Neal is playing some of the best football of his career, as he has recorded a Pro Football Focus grade of 75 or better in back-to-back games for the first time since he joined the NFL in 2016. He is tied for the fifth-most tackles among all qualifying safeties. According to PFF, his run defense and pass-rushing ability continue to grade out positively, and he is improving in coverage.
But Neal plays strong safety and is most productive at or near the line of scrimmage. So to compare his coverage abilities to players like Budda Baker of the Cardinals or Jessie Bates III of the Bengals — two of the best cover safeties in the NFL — is not a fair assessment of his play. Instead, comparing his coverage grade to those safeties who play a similar style of football — in the box close to or at the line of scrimmage — will provide better insight into how well Neal is actually playing. Among the 16 best safeties against the run, only six of those have a better grade in coverage than Neal.

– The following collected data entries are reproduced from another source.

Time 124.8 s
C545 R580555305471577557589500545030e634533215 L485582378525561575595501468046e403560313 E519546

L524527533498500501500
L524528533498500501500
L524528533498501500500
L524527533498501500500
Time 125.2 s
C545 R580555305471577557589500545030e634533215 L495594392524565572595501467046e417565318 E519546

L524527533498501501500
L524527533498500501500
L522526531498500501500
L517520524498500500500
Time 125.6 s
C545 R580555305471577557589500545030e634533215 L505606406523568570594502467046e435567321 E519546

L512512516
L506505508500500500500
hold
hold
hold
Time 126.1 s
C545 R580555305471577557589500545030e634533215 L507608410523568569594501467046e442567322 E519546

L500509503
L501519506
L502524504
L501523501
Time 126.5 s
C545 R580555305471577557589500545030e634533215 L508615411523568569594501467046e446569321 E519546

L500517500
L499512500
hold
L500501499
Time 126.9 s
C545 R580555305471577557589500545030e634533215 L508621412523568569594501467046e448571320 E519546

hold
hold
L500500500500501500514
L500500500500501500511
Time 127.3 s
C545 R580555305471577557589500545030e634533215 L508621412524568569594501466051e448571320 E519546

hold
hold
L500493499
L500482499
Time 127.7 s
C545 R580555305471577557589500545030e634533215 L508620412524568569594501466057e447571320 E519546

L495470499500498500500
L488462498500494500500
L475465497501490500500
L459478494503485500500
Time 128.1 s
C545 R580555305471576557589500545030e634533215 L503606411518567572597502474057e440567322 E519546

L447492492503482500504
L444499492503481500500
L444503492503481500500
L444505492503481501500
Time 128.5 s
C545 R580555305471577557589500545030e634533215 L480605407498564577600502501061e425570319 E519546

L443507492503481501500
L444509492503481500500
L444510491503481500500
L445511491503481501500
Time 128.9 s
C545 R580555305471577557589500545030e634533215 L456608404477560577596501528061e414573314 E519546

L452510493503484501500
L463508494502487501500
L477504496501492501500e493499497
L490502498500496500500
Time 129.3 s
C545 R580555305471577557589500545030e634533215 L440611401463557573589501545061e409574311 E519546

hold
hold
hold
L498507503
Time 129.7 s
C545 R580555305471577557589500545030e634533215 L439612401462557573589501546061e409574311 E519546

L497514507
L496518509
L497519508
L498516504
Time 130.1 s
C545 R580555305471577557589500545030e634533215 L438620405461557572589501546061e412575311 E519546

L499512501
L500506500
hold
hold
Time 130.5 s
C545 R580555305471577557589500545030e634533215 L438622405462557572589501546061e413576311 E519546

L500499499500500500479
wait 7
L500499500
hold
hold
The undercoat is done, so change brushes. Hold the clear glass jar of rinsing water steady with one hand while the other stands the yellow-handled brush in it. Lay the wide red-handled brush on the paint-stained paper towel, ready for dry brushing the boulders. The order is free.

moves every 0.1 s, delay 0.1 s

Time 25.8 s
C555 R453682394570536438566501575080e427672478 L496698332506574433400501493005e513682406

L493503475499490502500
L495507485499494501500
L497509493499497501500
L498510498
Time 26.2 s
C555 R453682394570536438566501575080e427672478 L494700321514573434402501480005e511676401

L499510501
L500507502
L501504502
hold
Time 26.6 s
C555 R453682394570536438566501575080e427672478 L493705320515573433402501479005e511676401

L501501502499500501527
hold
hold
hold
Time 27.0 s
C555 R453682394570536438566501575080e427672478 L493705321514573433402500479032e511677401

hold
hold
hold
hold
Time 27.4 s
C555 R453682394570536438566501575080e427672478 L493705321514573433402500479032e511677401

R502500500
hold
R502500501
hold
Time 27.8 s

So yes, Neal has still struggled in pass coverage. But when comparing those safeties who provide more support in the run than the pass, he is one of the best cover safeties. His pass-rush grade is the best of his career and shows how versatile Neal can be when given the opportunity, which is important considering a new defensive system is certainly on the way in 2021.
Whether Keanu Neal fits the eventual defensive coordinator’s scheme or not, he is surely making a case to be at least considered. The best coaches adjust their scheme to their players, not the other way around. It would behoove the new regime to bring Neal back regardless of the defensive system.
Neal would thrive in a hybrid linebacker, also known as the ‘moneybacker, role that allows him to play at or near the line of scrimmage. Versatile offenses have recently caused defenses problems with their differing personnel sets. Offenses — at least the smarter ones in the league — have embraced the mismatch of running from light personnel and passing from heavy sets. Having a player like Keanu Neal, Jamal Adams, Tyrann Mathieu, or Derwin James allows defensive coordinators to better combat these personnel mismatches.
“Having defenders who can stay on the field in those situations and play against all possibilities is now more important than ever. Offenses have become more versatile out of varying personnel deployments and the next era of defense must include defenders who can do the same on the other side of the ball. Playing them in nickel can keep run responsibilities that would be found in base and dime can act like nickel, all while giving defenses more assets against the opposing passing game.”
Keanu Neal is and has been an important piece of Atlanta’s defense. His hard-hitting style of play sets the tone for the entire team. Imagine a defense with Deion Jones, Foyesade Oluokun, Mykal Walker, and Keanu Neal, all playing on the field at the same time. If the defensive line was bolstered this offseason to keep the backers free, those four flying sideline-to-sideline would be scary for opposing offenses.